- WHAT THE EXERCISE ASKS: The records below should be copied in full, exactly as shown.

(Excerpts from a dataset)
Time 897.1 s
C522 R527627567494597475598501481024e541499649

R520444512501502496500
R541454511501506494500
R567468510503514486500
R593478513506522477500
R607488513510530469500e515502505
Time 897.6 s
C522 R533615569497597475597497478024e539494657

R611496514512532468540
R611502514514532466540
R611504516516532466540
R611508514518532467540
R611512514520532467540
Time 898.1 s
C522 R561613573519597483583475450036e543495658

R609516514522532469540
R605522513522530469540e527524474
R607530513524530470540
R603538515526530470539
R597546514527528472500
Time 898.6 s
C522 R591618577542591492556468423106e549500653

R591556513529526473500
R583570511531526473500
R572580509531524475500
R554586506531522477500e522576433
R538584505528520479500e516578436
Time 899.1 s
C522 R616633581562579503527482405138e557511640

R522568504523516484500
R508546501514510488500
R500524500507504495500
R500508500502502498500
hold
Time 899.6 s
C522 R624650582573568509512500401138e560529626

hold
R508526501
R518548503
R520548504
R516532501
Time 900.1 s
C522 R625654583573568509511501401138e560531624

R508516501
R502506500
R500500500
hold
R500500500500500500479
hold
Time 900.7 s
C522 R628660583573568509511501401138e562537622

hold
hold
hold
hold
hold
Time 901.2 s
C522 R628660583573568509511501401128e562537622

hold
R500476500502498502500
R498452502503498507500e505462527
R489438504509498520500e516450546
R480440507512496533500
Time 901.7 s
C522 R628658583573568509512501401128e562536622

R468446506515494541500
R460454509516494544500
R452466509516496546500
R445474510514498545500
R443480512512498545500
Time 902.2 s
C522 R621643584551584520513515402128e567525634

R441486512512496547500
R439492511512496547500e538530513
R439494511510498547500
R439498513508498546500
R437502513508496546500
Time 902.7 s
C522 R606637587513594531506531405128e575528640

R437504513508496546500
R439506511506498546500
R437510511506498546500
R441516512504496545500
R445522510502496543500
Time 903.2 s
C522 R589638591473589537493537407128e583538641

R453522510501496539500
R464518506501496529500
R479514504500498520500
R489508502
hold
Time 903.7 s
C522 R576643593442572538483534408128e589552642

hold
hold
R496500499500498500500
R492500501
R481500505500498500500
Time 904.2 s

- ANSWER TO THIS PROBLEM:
Time 897.1 s
C522 R527627567494597475598501481024e541499649

R520444512501502496500
R541454511501506494500
R567468510503514486500
R593478513506522477500
R607488513510530469500e515502505
Time 897.6 s
C522 R533615569497597475597497478024e539494657

R611496514512532468540
R611502514514532466540
R611504516516532466540
R611508514518532467540
R611512514520532467540
Time 898.1 s
C522 R561613573519597483583475450036e543495658

R609516514522532469540
R605522513522530469540e527524474
R607530513524530470540
R603538515526530470539
R597546514527528472500
Time 898.6 s
C522 R591618577542591492556468423106e549500653

R591556513529526473500
R583570511531526473500
R572580509531524475500
R554586506531522477500e522576433
R538584505528520479500e516578436
Time 899.1 s
C522 R616633581562579503527482405138e557511640

R522568504523516484500
R508546501514510488500
R500524500507504495500
R500508500502502498500
hold
Time 899.6 s
C522 R624650582573568509512500401138e560529626

hold
R508526501
R518548503
R520548504
R516532501
Time 900.1 s
C522 R625654583573568509511501401138e560531624

R508516501
R502506500
R500500500
hold
R500500500500500500479
hold
Time 900.7 s
C522 R628660583573568509511501401138e562537622

hold
hold
hold
hold
hold
Time 901.2 s
C522 R628660583573568509511501401128e562537622

hold
R500476500502498502500
R498452502503498507500e505462527
R489438504509498520500e516450546
R480440507512496533500
Time 901.7 s
C522 R628658583573568509512501401128e562536622

R468446506515494541500
R460454509516494544500
R452466509516496546500
R445474510514498545500
R443480512512498545500
Time 902.2 s
C522 R621643584551584520513515402128e567525634

R441486512512496547500
R439492511512496547500e538530513
R439494511510498547500
R439498513508498546500
R437502513508496546500
Time 902.7 s
C522 R606637587513594531506531405128e575528640

R437504513508496546500
R439506511506498546500
R437510511506498546500
R441516512504496545500
R445522510502496543500
Time 903.2 s
C522 R589638591473589537493537407128e583538641

R453522510501496539500
R464518506501496529500
R479514504500498520500
R489508502
hold
Time 903.7 s
C522 R576643593442572538483534408128e589552642

hold
hold
R496500499500498500500
R492500501
R481500505500498500500
Time 904.2 s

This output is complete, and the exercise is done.